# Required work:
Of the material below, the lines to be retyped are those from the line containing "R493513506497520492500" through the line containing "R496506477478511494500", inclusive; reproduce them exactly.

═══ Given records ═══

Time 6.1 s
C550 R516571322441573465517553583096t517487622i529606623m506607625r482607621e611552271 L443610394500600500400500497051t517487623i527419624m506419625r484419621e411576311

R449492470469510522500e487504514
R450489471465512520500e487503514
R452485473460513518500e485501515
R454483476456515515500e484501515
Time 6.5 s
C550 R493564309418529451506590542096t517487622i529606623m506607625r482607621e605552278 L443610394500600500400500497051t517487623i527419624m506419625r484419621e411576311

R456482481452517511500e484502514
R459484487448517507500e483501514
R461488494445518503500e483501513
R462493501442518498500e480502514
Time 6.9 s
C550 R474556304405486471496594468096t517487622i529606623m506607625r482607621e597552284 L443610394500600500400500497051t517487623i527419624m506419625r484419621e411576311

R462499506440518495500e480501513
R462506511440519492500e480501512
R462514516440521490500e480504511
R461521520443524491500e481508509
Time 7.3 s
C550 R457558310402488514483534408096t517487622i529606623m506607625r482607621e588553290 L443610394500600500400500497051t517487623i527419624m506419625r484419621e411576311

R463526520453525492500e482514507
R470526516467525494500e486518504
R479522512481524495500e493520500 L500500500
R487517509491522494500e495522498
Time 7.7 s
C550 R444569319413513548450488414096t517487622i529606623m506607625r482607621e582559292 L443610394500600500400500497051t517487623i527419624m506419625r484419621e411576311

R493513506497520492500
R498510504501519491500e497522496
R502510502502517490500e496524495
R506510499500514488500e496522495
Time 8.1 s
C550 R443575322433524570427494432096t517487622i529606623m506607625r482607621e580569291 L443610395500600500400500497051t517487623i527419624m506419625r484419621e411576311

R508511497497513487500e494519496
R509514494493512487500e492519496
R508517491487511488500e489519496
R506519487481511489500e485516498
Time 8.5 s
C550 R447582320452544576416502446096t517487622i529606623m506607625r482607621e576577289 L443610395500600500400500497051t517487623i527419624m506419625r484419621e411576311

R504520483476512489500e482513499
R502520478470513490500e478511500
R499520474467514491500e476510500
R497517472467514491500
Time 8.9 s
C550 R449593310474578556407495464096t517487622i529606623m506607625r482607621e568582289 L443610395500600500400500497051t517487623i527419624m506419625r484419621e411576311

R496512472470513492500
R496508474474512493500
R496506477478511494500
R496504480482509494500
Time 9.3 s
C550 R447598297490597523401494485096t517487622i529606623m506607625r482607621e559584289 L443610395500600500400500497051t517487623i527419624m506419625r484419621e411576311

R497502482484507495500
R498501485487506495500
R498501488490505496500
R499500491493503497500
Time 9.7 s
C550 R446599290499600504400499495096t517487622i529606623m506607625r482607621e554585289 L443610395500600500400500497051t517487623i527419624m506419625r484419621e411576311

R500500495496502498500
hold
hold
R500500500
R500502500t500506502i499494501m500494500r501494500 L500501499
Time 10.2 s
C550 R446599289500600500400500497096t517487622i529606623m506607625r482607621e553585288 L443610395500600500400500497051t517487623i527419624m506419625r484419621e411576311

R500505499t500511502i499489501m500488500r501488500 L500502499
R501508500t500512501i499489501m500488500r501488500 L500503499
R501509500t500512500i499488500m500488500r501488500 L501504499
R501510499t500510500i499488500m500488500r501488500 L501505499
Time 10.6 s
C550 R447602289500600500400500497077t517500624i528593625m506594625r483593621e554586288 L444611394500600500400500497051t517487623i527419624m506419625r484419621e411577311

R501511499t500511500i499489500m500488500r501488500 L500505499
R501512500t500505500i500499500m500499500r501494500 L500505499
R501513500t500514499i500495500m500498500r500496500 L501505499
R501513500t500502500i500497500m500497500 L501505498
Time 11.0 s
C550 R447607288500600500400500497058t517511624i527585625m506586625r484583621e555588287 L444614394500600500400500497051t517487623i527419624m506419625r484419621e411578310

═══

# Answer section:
R493513506497520492500
R498510504501519491500e497522496
R502510502502517490500e496524495
R506510499500514488500e496522495
Time 8.1 s
C550 R443575322433524570427494432096t517487622i529606623m506607625r482607621e580569291 L443610395500600500400500497051t517487623i527419624m506419625r484419621e411576311

R508511497497513487500e494519496
R509514494493512487500e492519496
R508517491487511488500e489519496
R506519487481511489500e485516498
Time 8.5 s
C550 R447582320452544576416502446096t517487622i529606623m506607625r482607621e576577289 L443610395500600500400500497051t517487623i527419624m506419625r484419621e411576311

R504520483476512489500e482513499
R502520478470513490500e478511500
R499520474467514491500e476510500
R497517472467514491500
Time 8.9 s
C550 R449593310474578556407495464096t517487622i529606623m506607625r482607621e568582289 L443610395500600500400500497051t517487623i527419624m506419625r484419621e411576311

R496512472470513492500
R496508474474512493500
R496506477478511494500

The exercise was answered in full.